Quant à la presse écrite, elle n’attend que des occasions du genre « journée mondiale du Sida », pour balancer quelques statistiques inaccessibles à la quasi totalité de la population menacée.

Les jeunes ignorent la maladie en pensant qu’elle n’arrive qu’aux autres.

6°) Certaines chaînes étrangères font passer le témoignage des sidéens sur le petit écran. Ces séropositifs en général, tentent par des mots doux de dédramatiser le Sida à telle enseigne que les jeunes ne lui accordent plus la moindre importance.

Nous sommes de plus en plus exposés au Sida au Mali.

Dans nos hôpitaux qui sont devenus de véritables foyers de propagation du Sida, les femmes enceintes côtoient au quotidien la maladie lors des consultations prénatales avec l’utilisation des « spéculums à usage multiple et insuffisamment stérilisés ».

Les tables d’accouchement laissent traîner des traces de sang fraîchement frottées à la hâte entre deux accouchements.

Ce sang sûrement contaminé et mal nettoyé constitue une poche de propagation rêvée pour le VIH Sida. Actuellement, les femmes en travail préfèrent apporter elles-mêmes leurs gants, leurs nattes en plastique sur lesquelles elles doivent accoucher, plutôt que sur la table de tous les risques.

La femme qui, par malchance, va contracter la maladie dans ces conditions insoutenables sera jugée comme de mœurs légères ; car le Sida n’est mesuré qu’à travers les rapports sexuels.

Les spots publicitaires sur le Sida ne mettent l’accent que sur l’aspect « CONDOM », si bien que les jeunes pensent qu’en sécurisant les rapports sexuels par le port du condom, ils se trouveraient hors de portée du virus du Sida.

Les slogans publicitaires ne doivent pas se limiter uniquement à l’abstinence et à la fidélité qui n’ont trait qu’au sexe.
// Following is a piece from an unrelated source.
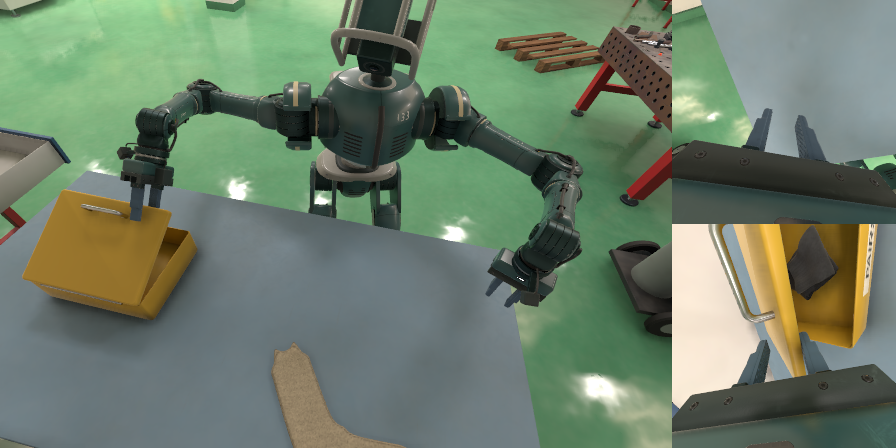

Ils doivent insister sur les aspects beaucoup plus « caches » des risques de contamination du Sida.

Surtout dans les hôpitaux, dans les kiosques de coiffure pour enfants où on utilise le même rasoir électrique pour tous les enfants du même quartier.

On doit mettre l’accent sur les dangers que les personnes saines rencontrent dans leur vie quotidienne en côtoyant les malades et les séropositifs sans le savoir.

C’est à ce prix que les jeunes verront que Sida n’est pas une simple fiction. Qu’il est loin du paludisme couplé à une dysenterie, mais qu’il demeure une maladie incurable jusqu’à preuve du contraire. Et que la maigre consolation représentée par la thérapie n’est pas encore à la portée d’un Africain.

Le Sida tue, sachons le reconnaître, au lieu de faire une fuite en avant. Mais il ne saurait découler de cette nécessaire prise de conscience et de mesures de protection, le rejet, la mise au ban de la société, des victimes de la « maladie sans remède ». Une problématique que la jeunesse ne peut éluder.